Bercerita: Penuh Manfaat Tapi Masih Ada yang Tidak Memiliki Cerita

Foto: Dokumentasi pribadi penulis saat mengajar

Aktivitas menatap gawai pribadi dari setelah bangun pagi hingga akan terlelap menyambut mimpi merupakan keharusan untuk saat ini. Pasalnya, di dalamnya banyak bertebaran informasi dan cerita yang bisa jadi bahan gibah dengan kawan dekat nantinya. Dampak dari mengonsumsi informasi dan cerita tersebut, orang-orang alhasil tak pernah berhenti untuk bercerita kesana-kemari, dari topik satu ke topik yang lain. Jujur saja, bukan sesuatu yang mengherankan karena mau bagaimana lagi pada dasarnya manusia itu memang makhluk yang bercerita. Itulah fitrahnya.

Pernyataan tentang manusia adalah makhluk bercerita bukanlah bualan semata. Di pandang dari konteks sejarah, ada bukti yang membenarkan hal tersebut. Buktinya adalah peninggalan sejarah dalam bentuk prasasti kuno. Di Indonesia sendiri salah satu prasasti kuno yang pernah ditemukan ialah prasasti peninggalan kerajaan Sriwijaya yang ditulis di permukaan batu yang besar. Prasasti tersebut secara detail ditulis dalam aksara Pallawa dengan bahasa sansekerta yang menceritakan berbagai dinamika kehidupan era kerajaan Sriwijaya.

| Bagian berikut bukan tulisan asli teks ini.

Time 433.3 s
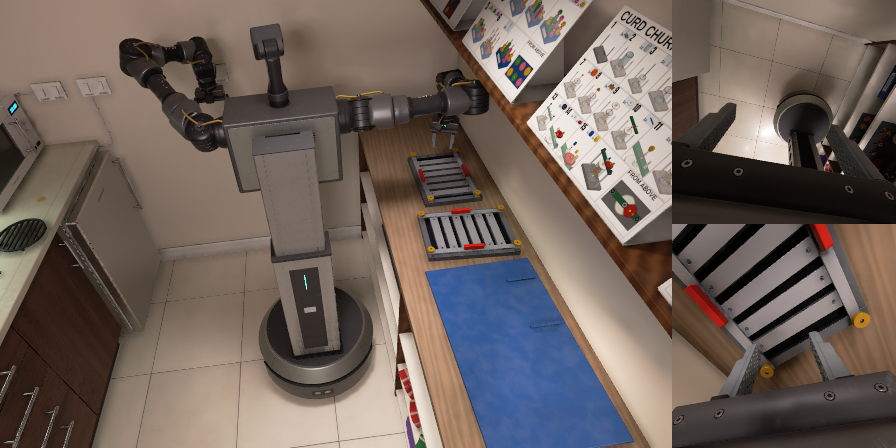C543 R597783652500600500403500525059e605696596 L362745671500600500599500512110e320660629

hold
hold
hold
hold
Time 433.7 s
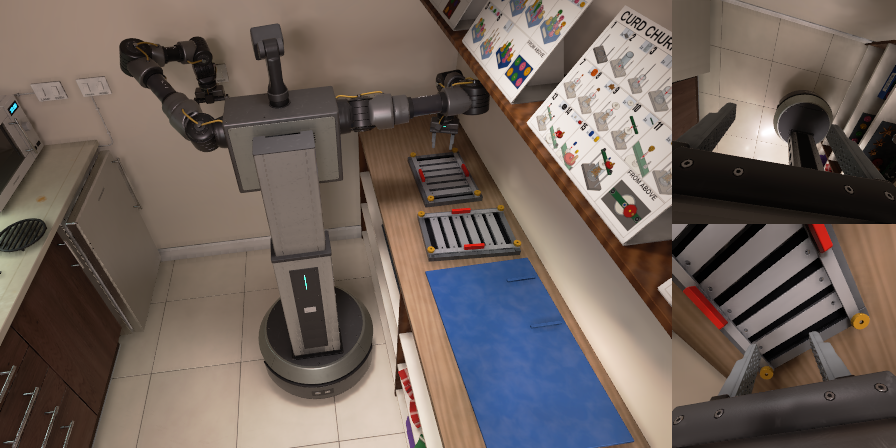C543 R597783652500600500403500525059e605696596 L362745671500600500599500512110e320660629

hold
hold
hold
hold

Tidak hanya di Indonesia, di belahan bumi yang lain, seperti Mesir, pun ada bukti yang serupa. Di piramida Mesir, lebih tepatnya pada permukaan dindingnya, terdapat relief atau gambar-gambar tertentu yang bila diterjemahkan menceritakan kondisi kehidupan kerajaan Mesir dan masyarakatnya kala itu.

Dari kedua contoh di atas, sebaiknya tak perlu meragukan lagi bahwa sejak dahulu pun manusia bercerita. Bahkan uniknya, manusia sejarah bercerita melalui media yang tak lazim untuk zaman sekarang, yakni menggunakan batu yang mereka ukir.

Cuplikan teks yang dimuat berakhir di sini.